We announced our decision this morning to also cancel our two August Father Son camps. We had held onto hope that things might improve enough to be able to make modifications and be able to still host those two sessions. We had worked on plans for social distancing, fewer families, and running camp more like a campground where families just rent a cabin for a few days. But we watched as the case count ticked higher every day, and knew that it was not a good decision to gather people together right now. And that is what Deerhorn is at its essence…gathering people together. Ultimately, we knew we needed to be safe and responsible. This is not the decision we wanted to have to make. But this is where we are.
Our sister camp, Bryn Afon, was started by our great-aunt Lotta Broadbridge during the Spanish Flu pandemic of 1918. Dr. Don started Camp Deerhorn in 1930, during the Great Depression. There were times in the beginning of Deerhorn when there were more staff than campers, and Dr. Don had to give his staff IOU’s to pay them later. Camp has faced the loss of many staff in wartime over the last 90 years. Resilience runs in our genes. We were sure that somehow we could figure this summer out, that there had to be a solution, that Deerhorn is stronger than any pandemic. This is not the outcome we hoped for. But this is where we are.

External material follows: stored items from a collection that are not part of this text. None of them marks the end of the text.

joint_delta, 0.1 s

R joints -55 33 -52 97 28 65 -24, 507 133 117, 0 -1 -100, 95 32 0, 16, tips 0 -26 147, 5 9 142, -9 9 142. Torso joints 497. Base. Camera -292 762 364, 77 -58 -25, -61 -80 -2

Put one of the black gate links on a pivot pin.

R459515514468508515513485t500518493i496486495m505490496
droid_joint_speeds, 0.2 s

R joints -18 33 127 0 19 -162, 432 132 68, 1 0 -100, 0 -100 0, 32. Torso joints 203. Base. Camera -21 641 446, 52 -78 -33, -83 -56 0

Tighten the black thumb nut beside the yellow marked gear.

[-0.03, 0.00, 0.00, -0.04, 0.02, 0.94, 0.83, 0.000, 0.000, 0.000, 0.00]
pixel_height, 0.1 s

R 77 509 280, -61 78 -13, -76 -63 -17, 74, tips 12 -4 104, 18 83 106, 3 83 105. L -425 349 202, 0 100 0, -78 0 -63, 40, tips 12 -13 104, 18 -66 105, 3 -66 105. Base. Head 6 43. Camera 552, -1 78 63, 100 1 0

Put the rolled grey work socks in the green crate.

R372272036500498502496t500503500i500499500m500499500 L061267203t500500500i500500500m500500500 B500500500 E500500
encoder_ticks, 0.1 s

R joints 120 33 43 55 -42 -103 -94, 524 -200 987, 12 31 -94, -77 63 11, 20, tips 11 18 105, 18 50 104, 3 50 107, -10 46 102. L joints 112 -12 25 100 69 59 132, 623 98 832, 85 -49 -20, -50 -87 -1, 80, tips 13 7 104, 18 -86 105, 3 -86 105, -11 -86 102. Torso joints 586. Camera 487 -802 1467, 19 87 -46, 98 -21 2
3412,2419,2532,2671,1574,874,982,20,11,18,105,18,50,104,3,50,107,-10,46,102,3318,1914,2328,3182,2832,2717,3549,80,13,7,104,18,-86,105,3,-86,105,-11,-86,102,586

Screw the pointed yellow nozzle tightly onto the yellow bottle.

I have repeated that line many times over the past weeks and months. The quarantine that was supposed to last three weeks stretched into months. Dreams of summer got us through some of the tougher times of quarantine, with hopes of better times to come. But here we are in summer, struggling to decide what’s safe, trying to figure out how to balance the mental health of our kids (and ourselves!) with the need to continue to be responsible. There’s still a virus out there, and the uncertainty of when life will be able to get back to normal is sometimes overwhelming. I want our kids to be able to see friends, do activities, and to be able to go back to school this fall. I miss dinners with friends, and yoga, and hugs. Gosh, do I miss hugs. It’s easy to get stuck on the hamster wheel of all the things we’re missing out on, reminding ourselves of all the ways that life is hard right now. But I am reminded over and over again of how much harder life is right now for so many others, and it gives me perspective. The reminder to myself that “This is where we are” makes it easier to see the silver linings. We can waste a lot of time wishing things were different. If we let go of how things are “supposed to be,” it’s easier to find the joy in how things really are.
Plans are made.
Plans come apart.
New delights or tragedies pop up in their place.
And nothing human or divine will map out this life,
this life that has been more painful than I could have imagined.
More beautiful than I could have imagined.
-Kate Bowler “Everything Happens”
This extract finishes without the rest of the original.